Pak Tam pernah bereksperimen: satu pohon diberi pupuk anorganik sepenuhnya, satu pohon diberi pupuk kombinasi, dan satu pohon hanya diberi pupuk organik. Hasilnya, pohon yang diberi pupuk organik berbuah lebih lama, memiliki rasa yang lebih kuat, kulit buah lebih tebal, dan tidak retak saat hujan.
"Pelanggan yang datang untuk makan bisa langsung tahu tanaman mana yang organik. Buahnya harum dan rasanya tahan lama. Buah anorganik rasanya asam, hambar, dan cepat busuk. Sejak itu, saya hanya setia pada pupuk organik," ujar Pak Tam.

Ikuti Pak Tam mengunjungi "properti" miliknya yang telah ia rawat selama lebih dari tiga dekade, dan Anda akan melihat pohon-pohon lengkeng merentang di sepanjang taman dalam tahap berbuah. Dedaunannya hijau subur, dan angin berdesir bagai hembusan napas bumi yang konstan.
Di bawah naungan pepohonan yang rimbun, buah lengkeng tumbuh berkelompok tebal, bulat dan lebat. Cabang-cabang yang berbuah diikat dengan kain pada rangka bambu agar tidak patah.
Sambil berjalan, ia mengeluarkan ponselnya untuk memamerkan foto lamanya: "Tahun lalu, ada seikat yang beratnya 3,7 kg. Saya harus mengikatnya dengan tali, kalau tidak, seluruh dahannya akan patah," kata Pak Tam dengan nada bangga.
Pada bulan Juni 2022, pada kontes "Pohon lengkeng lini pertama" yang diselenggarakan oleh Komite Rakyat Provinsi Hung Yen, pohon lengkeng tua milik keluarganya terpilih sebagai salah satu pohon lini pertama yang khas.

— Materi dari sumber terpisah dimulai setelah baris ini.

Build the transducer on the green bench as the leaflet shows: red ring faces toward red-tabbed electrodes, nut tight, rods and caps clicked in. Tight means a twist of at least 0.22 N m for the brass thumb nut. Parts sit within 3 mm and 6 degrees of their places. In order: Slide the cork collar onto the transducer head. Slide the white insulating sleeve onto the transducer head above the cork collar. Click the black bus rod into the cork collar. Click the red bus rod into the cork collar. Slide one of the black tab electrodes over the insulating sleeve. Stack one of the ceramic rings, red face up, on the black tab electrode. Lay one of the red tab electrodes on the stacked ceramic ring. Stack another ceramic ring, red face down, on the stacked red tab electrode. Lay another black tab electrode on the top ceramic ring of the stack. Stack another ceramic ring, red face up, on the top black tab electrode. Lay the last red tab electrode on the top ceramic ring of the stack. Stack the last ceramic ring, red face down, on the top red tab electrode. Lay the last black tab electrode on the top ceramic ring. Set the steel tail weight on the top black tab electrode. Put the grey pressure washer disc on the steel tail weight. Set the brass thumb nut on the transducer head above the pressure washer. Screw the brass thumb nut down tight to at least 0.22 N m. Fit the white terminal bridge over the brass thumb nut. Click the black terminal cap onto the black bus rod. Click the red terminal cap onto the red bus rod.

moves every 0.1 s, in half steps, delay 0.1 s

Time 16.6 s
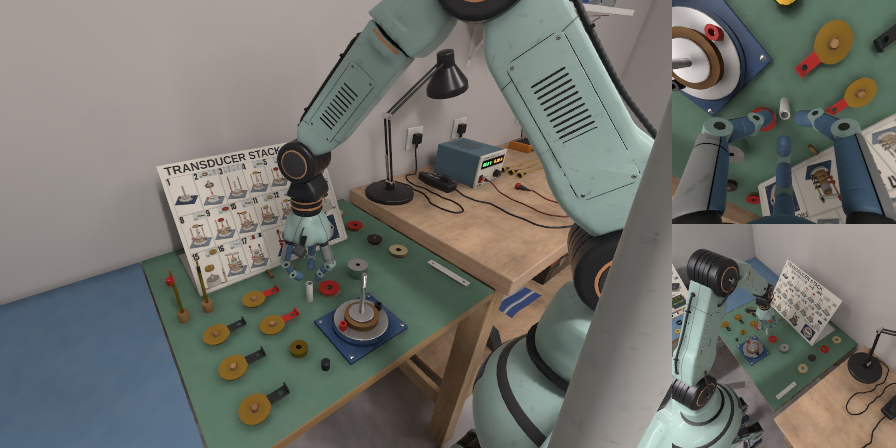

Buah memiliki kualitas seragam, kemampuan reproduksi tinggi, pertumbuhan stabil.
Setiap musim buah, lengkeng tua Pak Tam selalu ludes terjual saat masih hijau. Harga jual di kebun stabil di kisaran 80.000-120.000 VND/kg, jauh lebih tinggi daripada varietas normal. "Pelanggan yang datang ke kebun dan menikmati buahnya akan mengingatnya selamanya. Setelah makan, mereka akan menelepon keluarga untuk memesan lagi," ujarnya.

Perjalanan melestarikan dan mengembangkan hidangan khas kerajaan ini bukanlah perjalanan seorang diri. Putri Bapak Tam, Bui Thi Huong, telah memutuskan untuk mengikuti jejak ayahnya. Bersama-sama, ayah dan putrinya mengembangkan Koperasi Pho Hien Longan.
Koperasi ini bertujuan untuk mengembangkan produk lengkeng kelas atas untuk hadiah.
Saat diluncurkan pada pertengahan 2022, hanya 9 rumah tangga yang berpartisipasi. Setelah satu tahun, jumlahnya meningkat menjadi 28 rumah tangga. Varietas lengkeng spesial ini direplikasi secara luas, 95% lahan keluarganya dialihkan ke varietas batang tua, dan banyak rumah tangga mengikutinya.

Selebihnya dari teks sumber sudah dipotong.